What music have you listened to today?


A:

I’ve actually been sleeping all day because I have a cold of all things—to show up in Arizona with a cold! One song I love that a lot of people don’t know is “My Baby Loves a Bunch of Authors.”


Q:

Winter Olympics or Summer Olympics?


A:

Winter Olympics. To me it’s more exciting, more speed. High-speed skiing, bobsledding, that sort of thing.


Q:

What’s your favorite plant or flower?


A:

Probably the rafflesia—a very large tropical flower. It grows in Borneo.


Q:

What’s the last great book you read?


A:

I read so many great books … I’m reading a book right now called Canada. I don’t often read novels, but it’s a fantastic novel by Richard Ford. Another recent book I really enjoyed was Nothing to Envy, about North Korea. And the other was China Road, about an NPR correspondent who traveled by road thousands of miles across China. And another one—actually, this would be probably the best book I’ve read in a while—was called Dangerous Work.

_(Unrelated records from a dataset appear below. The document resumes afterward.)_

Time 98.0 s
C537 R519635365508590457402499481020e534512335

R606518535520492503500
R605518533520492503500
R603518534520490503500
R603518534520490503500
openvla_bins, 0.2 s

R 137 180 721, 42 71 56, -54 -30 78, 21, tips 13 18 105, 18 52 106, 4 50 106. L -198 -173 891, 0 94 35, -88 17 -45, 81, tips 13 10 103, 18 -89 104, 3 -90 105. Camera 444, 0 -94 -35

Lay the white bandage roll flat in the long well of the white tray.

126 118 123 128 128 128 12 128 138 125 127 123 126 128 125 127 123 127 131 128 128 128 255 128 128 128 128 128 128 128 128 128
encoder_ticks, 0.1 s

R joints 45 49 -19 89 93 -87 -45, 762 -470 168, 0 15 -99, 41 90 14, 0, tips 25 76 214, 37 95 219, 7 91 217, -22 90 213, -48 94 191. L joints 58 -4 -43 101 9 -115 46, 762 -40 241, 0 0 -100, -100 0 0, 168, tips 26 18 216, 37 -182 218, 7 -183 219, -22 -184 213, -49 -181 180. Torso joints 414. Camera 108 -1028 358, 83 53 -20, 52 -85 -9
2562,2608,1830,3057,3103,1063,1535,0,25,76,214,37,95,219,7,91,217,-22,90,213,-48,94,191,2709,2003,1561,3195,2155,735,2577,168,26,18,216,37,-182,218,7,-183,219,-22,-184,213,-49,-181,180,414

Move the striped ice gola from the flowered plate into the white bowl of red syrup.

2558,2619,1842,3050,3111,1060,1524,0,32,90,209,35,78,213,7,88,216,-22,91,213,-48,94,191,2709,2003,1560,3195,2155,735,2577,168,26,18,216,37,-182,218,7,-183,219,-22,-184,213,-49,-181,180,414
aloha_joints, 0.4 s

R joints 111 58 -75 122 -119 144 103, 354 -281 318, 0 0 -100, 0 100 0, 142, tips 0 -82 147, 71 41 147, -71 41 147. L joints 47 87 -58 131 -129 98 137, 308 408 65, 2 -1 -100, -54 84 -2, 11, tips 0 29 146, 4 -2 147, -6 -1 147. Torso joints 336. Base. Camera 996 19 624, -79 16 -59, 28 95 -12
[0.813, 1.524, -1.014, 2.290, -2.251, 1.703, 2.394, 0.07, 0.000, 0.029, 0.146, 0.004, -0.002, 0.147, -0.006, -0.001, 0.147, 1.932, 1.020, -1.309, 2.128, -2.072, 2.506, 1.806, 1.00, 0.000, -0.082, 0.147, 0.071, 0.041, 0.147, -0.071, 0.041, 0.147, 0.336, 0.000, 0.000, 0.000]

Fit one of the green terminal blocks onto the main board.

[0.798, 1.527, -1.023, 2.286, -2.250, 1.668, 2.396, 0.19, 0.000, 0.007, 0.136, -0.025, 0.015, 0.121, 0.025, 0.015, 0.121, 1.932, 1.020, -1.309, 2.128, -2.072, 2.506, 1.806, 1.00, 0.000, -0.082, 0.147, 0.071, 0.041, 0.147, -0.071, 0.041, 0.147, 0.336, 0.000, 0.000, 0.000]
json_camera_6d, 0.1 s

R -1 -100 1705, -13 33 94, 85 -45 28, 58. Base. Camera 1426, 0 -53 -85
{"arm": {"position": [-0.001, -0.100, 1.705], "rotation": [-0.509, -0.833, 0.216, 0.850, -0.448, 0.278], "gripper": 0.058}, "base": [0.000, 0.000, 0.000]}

I reviewed it for The New York Times. It was written by Arthur Conan Doyle: his journals from his time in the Arctic, when he was 20 years old and served on a sailing vessel.


Q:

Where do you come up with your best ideas?


A:

Just in day-to-day life, talking to people, being outside, reading, listening to music. It’s not so much coming up with the best idea; it’s filtering them to come up with the idea that works best. For every idea that’s good, there’s 100 ideas that seem good but don’t last.